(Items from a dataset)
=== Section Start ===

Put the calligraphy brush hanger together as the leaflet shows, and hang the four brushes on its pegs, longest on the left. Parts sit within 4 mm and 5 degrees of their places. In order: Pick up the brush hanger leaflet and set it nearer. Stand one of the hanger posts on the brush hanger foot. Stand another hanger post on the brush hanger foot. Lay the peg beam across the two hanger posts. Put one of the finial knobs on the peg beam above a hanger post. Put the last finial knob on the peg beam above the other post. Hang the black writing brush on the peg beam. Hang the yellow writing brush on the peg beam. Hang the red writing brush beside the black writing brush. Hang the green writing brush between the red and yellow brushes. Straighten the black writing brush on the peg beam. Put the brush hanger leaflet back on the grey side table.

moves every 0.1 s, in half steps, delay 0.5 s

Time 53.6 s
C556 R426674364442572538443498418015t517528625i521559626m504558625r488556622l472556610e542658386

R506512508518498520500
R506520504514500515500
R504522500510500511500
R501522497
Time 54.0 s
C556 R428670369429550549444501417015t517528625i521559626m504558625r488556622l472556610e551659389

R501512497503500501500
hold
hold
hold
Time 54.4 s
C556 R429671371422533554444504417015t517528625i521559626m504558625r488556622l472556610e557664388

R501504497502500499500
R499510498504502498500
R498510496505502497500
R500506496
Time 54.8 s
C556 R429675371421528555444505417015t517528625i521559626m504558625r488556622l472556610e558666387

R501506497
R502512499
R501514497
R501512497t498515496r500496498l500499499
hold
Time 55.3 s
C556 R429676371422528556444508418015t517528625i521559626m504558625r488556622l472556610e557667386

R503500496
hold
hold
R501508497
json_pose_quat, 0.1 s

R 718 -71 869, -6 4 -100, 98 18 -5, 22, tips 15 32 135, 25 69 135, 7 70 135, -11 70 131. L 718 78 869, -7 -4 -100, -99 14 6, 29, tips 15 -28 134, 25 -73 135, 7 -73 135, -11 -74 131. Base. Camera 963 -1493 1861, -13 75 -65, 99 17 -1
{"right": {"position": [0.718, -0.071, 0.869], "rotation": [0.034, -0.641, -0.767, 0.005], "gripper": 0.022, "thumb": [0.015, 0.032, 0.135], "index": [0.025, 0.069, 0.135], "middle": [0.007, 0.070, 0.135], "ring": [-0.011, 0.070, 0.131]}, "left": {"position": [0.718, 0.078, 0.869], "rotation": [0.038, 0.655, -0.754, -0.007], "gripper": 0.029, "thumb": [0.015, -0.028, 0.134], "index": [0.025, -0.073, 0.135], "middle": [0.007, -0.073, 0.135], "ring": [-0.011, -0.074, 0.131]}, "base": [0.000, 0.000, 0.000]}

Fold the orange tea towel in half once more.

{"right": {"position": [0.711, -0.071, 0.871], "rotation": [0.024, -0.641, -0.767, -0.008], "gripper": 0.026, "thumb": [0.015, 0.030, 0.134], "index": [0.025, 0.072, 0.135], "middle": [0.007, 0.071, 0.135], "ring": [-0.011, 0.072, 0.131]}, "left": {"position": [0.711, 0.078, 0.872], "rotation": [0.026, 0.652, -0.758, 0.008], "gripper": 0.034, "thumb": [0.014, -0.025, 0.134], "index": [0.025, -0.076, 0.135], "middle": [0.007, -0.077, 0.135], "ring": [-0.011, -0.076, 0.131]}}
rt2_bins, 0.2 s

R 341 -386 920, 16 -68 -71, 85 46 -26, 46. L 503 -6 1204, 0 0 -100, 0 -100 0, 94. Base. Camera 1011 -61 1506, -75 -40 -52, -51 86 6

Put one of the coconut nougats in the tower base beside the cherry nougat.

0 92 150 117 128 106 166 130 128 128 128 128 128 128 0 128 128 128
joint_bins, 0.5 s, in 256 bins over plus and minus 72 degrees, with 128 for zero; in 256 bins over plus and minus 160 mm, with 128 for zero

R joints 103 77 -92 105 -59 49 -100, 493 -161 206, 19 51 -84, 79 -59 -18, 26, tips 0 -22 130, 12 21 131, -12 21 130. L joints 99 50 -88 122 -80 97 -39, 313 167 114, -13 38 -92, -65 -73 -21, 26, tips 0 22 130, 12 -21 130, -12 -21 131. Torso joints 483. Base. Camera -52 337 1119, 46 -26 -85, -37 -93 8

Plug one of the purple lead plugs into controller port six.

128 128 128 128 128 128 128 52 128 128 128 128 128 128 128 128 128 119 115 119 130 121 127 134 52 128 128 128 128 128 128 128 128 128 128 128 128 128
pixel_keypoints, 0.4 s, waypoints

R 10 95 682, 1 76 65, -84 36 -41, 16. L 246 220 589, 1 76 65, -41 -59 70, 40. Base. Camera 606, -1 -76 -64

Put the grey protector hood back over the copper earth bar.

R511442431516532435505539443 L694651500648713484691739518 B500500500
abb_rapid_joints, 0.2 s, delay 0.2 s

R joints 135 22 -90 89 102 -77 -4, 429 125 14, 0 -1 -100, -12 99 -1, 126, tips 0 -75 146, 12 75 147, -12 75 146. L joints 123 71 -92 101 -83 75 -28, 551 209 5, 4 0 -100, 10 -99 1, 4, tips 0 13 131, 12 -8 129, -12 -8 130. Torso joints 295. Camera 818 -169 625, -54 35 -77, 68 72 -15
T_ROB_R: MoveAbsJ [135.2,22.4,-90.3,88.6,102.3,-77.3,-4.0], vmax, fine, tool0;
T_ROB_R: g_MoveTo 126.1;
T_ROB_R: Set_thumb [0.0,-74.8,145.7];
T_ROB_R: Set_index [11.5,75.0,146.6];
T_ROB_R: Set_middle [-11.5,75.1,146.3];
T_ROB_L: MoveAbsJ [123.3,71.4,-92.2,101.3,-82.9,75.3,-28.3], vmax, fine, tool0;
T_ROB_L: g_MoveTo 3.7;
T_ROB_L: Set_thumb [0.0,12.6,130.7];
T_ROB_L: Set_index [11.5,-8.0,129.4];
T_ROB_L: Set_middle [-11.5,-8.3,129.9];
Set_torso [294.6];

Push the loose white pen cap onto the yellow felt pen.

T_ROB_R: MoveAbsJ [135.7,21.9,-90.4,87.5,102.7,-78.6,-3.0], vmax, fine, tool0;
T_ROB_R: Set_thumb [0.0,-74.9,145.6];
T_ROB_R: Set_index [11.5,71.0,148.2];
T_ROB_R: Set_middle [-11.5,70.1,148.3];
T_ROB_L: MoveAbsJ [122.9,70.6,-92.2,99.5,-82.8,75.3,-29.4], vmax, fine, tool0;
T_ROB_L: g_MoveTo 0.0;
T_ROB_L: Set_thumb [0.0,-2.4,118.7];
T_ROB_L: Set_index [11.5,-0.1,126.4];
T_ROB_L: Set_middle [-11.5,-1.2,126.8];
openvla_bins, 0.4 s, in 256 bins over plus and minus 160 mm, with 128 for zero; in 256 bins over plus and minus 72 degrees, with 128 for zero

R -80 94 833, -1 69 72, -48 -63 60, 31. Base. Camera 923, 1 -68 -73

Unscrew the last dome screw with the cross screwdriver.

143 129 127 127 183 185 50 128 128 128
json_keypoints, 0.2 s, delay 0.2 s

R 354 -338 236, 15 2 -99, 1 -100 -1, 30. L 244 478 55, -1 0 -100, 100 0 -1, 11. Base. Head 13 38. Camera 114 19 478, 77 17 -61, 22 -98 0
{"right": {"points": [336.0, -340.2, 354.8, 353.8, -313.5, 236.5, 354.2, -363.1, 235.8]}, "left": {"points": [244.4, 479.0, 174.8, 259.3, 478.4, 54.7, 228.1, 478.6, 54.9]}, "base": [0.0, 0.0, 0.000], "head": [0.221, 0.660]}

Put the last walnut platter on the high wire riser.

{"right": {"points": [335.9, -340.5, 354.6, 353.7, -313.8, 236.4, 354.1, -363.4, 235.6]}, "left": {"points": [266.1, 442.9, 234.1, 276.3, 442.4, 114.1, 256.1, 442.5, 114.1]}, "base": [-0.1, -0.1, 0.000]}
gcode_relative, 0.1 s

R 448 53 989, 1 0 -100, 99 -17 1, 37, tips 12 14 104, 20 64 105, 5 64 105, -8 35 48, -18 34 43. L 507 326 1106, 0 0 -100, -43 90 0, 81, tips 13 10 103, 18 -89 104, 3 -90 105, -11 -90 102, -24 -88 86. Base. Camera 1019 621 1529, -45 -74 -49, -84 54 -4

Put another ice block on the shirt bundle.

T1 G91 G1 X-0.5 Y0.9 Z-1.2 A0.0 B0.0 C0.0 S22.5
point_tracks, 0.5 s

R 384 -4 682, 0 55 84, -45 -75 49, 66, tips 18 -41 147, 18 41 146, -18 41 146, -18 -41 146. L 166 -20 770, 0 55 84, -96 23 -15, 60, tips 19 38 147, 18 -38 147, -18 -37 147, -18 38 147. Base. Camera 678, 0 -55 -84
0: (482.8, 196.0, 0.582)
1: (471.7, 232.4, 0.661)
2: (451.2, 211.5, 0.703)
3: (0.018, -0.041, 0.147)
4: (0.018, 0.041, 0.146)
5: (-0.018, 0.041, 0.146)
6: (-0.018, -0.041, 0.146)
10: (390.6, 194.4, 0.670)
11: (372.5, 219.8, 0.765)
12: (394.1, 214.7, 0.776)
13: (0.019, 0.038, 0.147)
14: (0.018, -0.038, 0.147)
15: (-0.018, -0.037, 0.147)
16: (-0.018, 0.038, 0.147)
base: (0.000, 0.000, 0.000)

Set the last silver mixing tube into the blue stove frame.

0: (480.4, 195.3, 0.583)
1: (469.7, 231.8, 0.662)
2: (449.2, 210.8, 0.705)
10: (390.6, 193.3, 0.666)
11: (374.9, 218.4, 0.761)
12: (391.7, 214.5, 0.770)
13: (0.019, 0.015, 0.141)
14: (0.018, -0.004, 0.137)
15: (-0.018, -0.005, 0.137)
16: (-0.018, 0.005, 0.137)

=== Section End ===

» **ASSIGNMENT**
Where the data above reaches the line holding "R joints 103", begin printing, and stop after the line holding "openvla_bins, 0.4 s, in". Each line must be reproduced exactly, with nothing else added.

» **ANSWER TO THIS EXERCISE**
R joints 103 77 -92 105 -59 49 -100, 493 -161 206, 19 51 -84, 79 -59 -18, 26, tips 0 -22 130, 12 21 131, -12 21 130. L joints 99 50 -88 122 -80 97 -39, 313 167 114, -13 38 -92, -65 -73 -21, 26, tips 0 22 130, 12 -21 130, -12 -21 131. Torso joints 483. Base. Camera -52 337 1119, 46 -26 -85, -37 -93 8

Plug one of the purple lead plugs into controller port six.

128 128 128 128 128 128 128 52 128 128 128 128 128 128 128 128 128 119 115 119 130 121 127 134 52 128 128 128 128 128 128 128 128 128 128 128 128 128
pixel_keypoints, 0.4 s, waypoints

R 10 95 682, 1 76 65, -84 36 -41, 16. L 246 220 589, 1 76 65, -41 -59 70, 40. Base. Camera 606, -1 -76 -64

Put the grey protector hood back over the copper earth bar.

R511442431516532435505539443 L694651500648713484691739518 B500500500
abb_rapid_joints, 0.2 s, delay 0.2 s

R joints 135 22 -90 89 102 -77 -4, 429 125 14, 0 -1 -100, -12 99 -1, 126, tips 0 -75 146, 12 75 147, -12 75 146. L joints 123 71 -92 101 -83 75 -28, 551 209 5, 4 0 -100, 10 -99 1, 4, tips 0 13 131, 12 -8 129, -12 -8 130. Torso joints 295. Camera 818 -169 625, -54 35 -77, 68 72 -15
T_ROB_R: MoveAbsJ [135.2,22.4,-90.3,88.6,102.3,-77.3,-4.0], vmax, fine, tool0;
T_ROB_R: g_MoveTo 126.1;
T_ROB_R: Set_thumb [0.0,-74.8,145.7];
T_ROB_R: Set_index [11.5,75.0,146.6];
T_ROB_R: Set_middle [-11.5,75.1,146.3];
T_ROB_L: MoveAbsJ [123.3,71.4,-92.2,101.3,-82.9,75.3,-28.3], vmax, fine, tool0;
T_ROB_L: g_MoveTo 3.7;
T_ROB_L: Set_thumb [0.0,12.6,130.7];
T_ROB_L: Set_index [11.5,-8.0,129.4];
T_ROB_L: Set_middle [-11.5,-8.3,129.9];
Set_torso [294.6];

Push the loose white pen cap onto the yellow felt pen.

T_ROB_R: MoveAbsJ [135.7,21.9,-90.4,87.5,102.7,-78.6,-3.0], vmax, fine, tool0;
T_ROB_R: Set_thumb [0.0,-74.9,145.6];
T_ROB_R: Set_index [11.5,71.0,148.2];
T_ROB_R: Set_middle [-11.5,70.1,148.3];
T_ROB_L: MoveAbsJ [122.9,70.6,-92.2,99.5,-82.8,75.3,-29.4], vmax, fine, tool0;
T_ROB_L: g_MoveTo 0.0;
T_ROB_L: Set_thumb [0.0,-2.4,118.7];
T_ROB_L: Set_index [11.5,-0.1,126.4];
T_ROB_L: Set_middle [-11.5,-1.2,126.8];
openvla_bins, 0.4 s, in 256 bins over plus and minus 160 mm, with 128 for zero; in 256 bins over plus and minus 72 degrees, with 128 for zero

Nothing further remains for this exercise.